Antennes van chain home
De transmitter van chain home

Het systeem bestond feitelijk uit twee subsystemen: de Chain Homestations – die een golflengte van 12 m gebruikten – werden gebruikt voor langeafstandsdetectie, dus vroegtijdige waarschuwing; de Chain Home Lowstations – die een veel kleinere golflengte gebruikten – waren bedoeld voor kortere afstand en konden ook beter laagvliegende vliegtuigen detecteren. Zij werden meer gebruikt voor gevechtscoördinatie.

In eerste instantie besloeg het systeem alleen het zuiden en oosten van Groot-Brittannië, aangezien daar de afstand tot het vasteland het kleinst was. Later werd het systeem uitgebreid over de gehele Britse kust, inclusief de Shetlandeilanden.
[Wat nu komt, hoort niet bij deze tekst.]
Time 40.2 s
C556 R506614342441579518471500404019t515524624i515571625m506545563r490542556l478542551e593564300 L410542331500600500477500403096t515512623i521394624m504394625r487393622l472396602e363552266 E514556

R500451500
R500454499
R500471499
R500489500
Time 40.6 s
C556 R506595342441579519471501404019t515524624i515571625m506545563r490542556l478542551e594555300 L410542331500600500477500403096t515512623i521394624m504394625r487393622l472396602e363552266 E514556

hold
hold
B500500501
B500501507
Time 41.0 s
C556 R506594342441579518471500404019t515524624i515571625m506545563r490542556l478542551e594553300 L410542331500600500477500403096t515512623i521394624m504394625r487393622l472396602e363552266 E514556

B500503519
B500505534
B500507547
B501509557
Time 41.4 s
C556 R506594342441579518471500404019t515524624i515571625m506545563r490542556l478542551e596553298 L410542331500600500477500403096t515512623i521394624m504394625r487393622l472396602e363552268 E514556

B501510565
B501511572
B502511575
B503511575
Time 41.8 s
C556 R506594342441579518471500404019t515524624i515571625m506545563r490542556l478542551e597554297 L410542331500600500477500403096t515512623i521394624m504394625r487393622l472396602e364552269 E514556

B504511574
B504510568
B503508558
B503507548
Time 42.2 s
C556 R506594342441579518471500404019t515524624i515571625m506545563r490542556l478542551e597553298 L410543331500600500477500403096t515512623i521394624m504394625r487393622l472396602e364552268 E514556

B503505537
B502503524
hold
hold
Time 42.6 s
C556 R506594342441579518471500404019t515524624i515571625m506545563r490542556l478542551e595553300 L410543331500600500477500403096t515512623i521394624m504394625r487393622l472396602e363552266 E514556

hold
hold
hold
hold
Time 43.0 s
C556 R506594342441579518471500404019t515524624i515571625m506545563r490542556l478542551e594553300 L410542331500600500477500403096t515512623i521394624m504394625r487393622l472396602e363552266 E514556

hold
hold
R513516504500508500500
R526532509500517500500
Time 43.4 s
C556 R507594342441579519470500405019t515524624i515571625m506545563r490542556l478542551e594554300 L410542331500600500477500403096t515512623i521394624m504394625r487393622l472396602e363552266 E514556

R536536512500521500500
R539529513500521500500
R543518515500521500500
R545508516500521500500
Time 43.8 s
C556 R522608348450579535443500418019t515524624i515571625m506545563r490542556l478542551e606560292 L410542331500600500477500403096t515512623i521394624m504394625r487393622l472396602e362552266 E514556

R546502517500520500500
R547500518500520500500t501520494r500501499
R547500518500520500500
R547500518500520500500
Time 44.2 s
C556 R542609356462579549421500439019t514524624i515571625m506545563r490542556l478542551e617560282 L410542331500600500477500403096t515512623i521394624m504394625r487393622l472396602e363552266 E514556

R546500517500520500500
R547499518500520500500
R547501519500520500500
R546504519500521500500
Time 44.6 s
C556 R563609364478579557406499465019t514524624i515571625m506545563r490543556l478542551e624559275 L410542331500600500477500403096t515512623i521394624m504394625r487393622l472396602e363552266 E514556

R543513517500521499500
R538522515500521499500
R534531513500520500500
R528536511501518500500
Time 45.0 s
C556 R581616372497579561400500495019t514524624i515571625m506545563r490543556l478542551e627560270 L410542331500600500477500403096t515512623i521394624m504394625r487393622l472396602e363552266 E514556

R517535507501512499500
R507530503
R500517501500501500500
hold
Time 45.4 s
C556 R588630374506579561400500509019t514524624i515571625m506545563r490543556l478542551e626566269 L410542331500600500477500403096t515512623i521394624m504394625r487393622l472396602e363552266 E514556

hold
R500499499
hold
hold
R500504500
Naar huidige maatstaven was het systeem uiterst primitief. Toch konden de Britten met behulp van dit systeem de Luftwaffe zulke zware verliezen toebrengen, dat Hitler zijn geplande invasie van Engeland moest uitstellen en uiteindelijk zelfs moest afblazen. Het ironische aan het verhaal omtrent Chain Home is, dat het systeem zelfs naar de maatstaven van die tijd niet erg geavanceerd was. Het was echter juist die primitiviteit die de Duitsers verhinderde het systeem als radarsysteem te herkennen. De Duitsers hadden namelijk al in 1939 het luchtschip de LZ130 Graf Zeppelin naar de Noordzee gestuurd om te bepalen of de 100 meter hoge torens die men langs de Britse kust had gesignaleerd, werden gebruikt voor radardoeleinden. De Duitsers zelf waren op dat moment ook volop met radar aan het experimenteren (het Freyasysteem was de Duitse tegenhanger van Chain Home), maar zij waren feitelijk technisch al verder gevorderd, en gebruikten hogere frequenties. Hierdoor zochten zij dan ook niet in het frequentiespectrum rond de door de Britten gebruikte 25 MHz. Zij vonden dus geen uitzendingen in het door hen afgespeurde gebied, en concludeerden vervolgens ten onrechte dat de torens geen radarantennes waren.